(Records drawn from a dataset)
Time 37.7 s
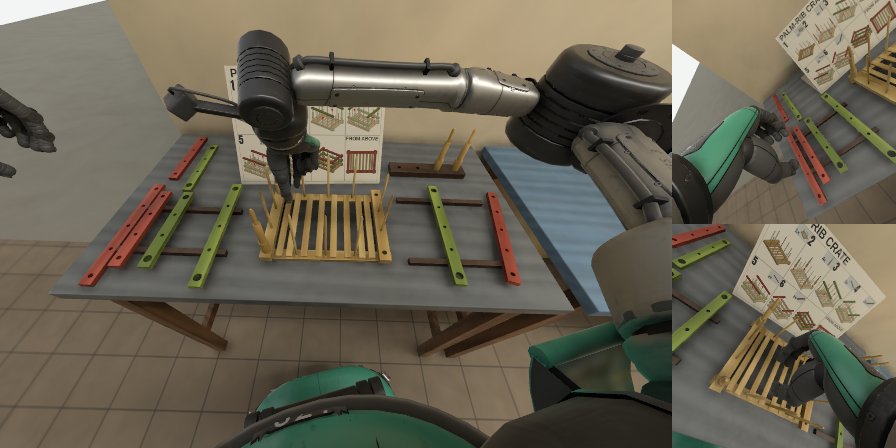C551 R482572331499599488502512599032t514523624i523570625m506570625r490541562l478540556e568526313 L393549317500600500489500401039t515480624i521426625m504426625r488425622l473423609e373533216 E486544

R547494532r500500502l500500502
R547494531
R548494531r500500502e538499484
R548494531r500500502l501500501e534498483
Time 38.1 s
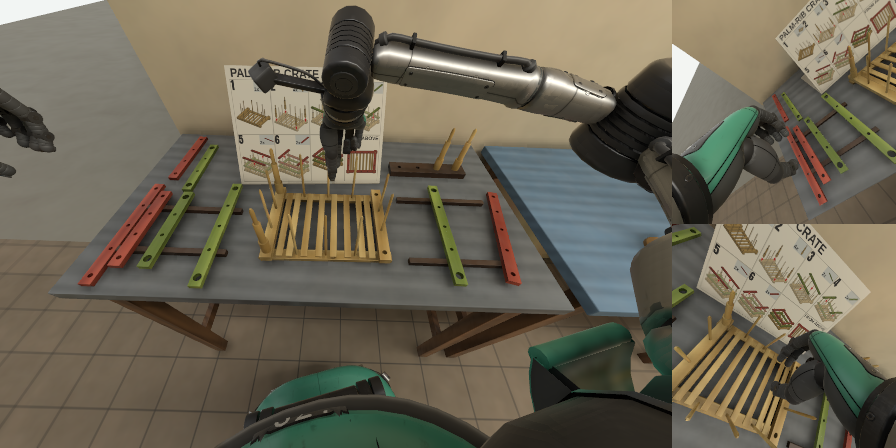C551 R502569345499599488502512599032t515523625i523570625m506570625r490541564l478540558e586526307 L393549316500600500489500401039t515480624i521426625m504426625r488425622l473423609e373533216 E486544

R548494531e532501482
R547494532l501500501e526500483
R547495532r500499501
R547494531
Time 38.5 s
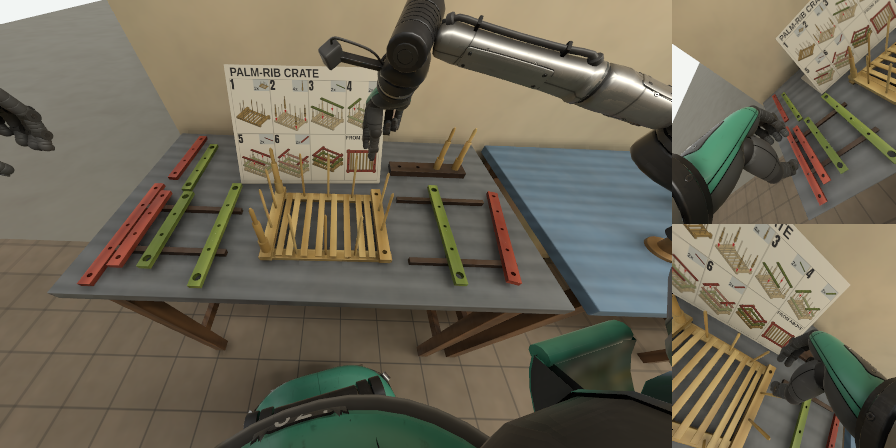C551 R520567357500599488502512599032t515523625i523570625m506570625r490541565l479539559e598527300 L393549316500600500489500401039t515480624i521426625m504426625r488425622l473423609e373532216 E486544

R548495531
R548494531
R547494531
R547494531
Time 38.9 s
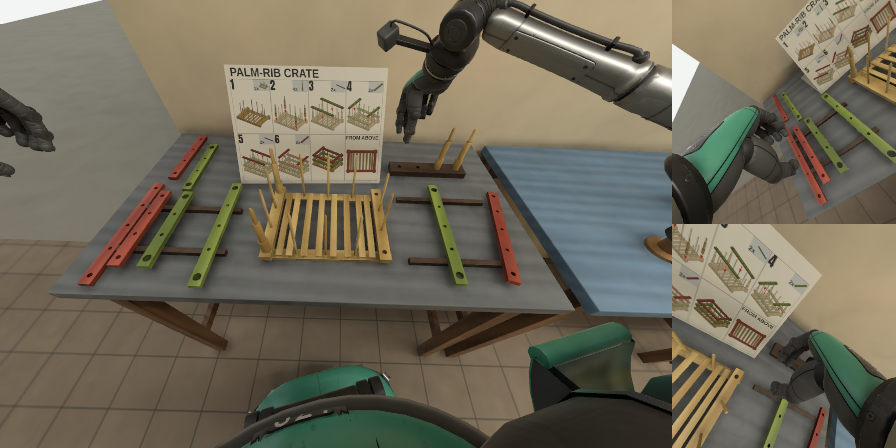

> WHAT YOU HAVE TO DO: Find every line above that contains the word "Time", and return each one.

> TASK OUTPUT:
Time 37.7 s
Time 38.1 s
Time 38.5 s
Time 38.9 s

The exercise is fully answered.